A fraudster has been discovered responsible of conning a council out of £710,000 by claiming Covid reduction for chains of Greggs bakeries he didn’t personal.
Aftab Baig, of Paisley Street West in Glasgow, pretended to work on the common excessive avenue bakery to make fraudulent grant claims in opposition to 32 branches – regardless of having no hyperlinks to the enterprise in any respect.
The 47-year-old claimed reduction from the small enterprise grant fund, designed to maintain small companies afloat in the course of the Covid lockdown, to be paid into his enterprise account for his personal catering enterprise.
Baig contacted Leeds Metropolis Council in Might 2020 pretending to be a property supervisor at Greggs head workplace asking for enterprise charges numbers for Leeds branches – particulars which he claimed he couldn’t entry himself attributable to lockdown – so he may apply for the fund.
When the council realised the claims had been fraudulent they froze his account and Baig was arrested in Glasgow two months later. Whereas many of the cash was later returned to the council, greater than £90,000 was left excellent.
National Crime Agency officers discovered £16,000 in money at his home alongside cast remittance slips which officers believed he was planning to make use of to try to persuade the financial institution to return the frozen cash.

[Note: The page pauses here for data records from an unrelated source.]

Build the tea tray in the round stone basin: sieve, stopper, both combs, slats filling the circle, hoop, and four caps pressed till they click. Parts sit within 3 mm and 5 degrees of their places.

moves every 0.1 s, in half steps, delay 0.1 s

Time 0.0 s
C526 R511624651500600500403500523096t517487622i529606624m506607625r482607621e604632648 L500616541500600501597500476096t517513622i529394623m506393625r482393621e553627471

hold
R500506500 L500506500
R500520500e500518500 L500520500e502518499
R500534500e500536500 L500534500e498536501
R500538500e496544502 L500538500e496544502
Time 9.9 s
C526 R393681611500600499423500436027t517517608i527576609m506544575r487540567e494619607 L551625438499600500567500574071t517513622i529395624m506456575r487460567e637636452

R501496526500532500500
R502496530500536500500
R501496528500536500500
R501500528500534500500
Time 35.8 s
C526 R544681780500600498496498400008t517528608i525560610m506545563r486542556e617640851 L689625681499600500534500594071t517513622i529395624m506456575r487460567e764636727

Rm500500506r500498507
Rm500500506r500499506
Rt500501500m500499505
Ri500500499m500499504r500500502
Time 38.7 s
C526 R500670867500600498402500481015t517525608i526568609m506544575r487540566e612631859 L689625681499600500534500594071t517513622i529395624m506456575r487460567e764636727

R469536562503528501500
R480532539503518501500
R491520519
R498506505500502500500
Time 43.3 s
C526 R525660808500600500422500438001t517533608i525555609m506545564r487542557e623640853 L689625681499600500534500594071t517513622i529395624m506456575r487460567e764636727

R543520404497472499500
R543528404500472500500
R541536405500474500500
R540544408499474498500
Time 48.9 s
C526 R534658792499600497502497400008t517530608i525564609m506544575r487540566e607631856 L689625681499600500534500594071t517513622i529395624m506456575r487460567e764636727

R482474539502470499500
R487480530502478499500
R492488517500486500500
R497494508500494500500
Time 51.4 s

Baig was discovered responsible of three counts of fraud on 12 February following a trial at Leeds Crown Courtroom.
After the conviction, Kelly Ward from the Crown Prosecution Service stated: “Baig took benefit of the tough circumstances of the pandemic in 2020 to defraud the council out of taxpayers cash.
“Those that cheat the general public purse are stealing funds which ought to rightly go in the direction of companies and the group, or on this case in the direction of supporting small companies by a particularly difficult time.
“We can be beginning proceedings to get well any belongings ensuing from this criminality.”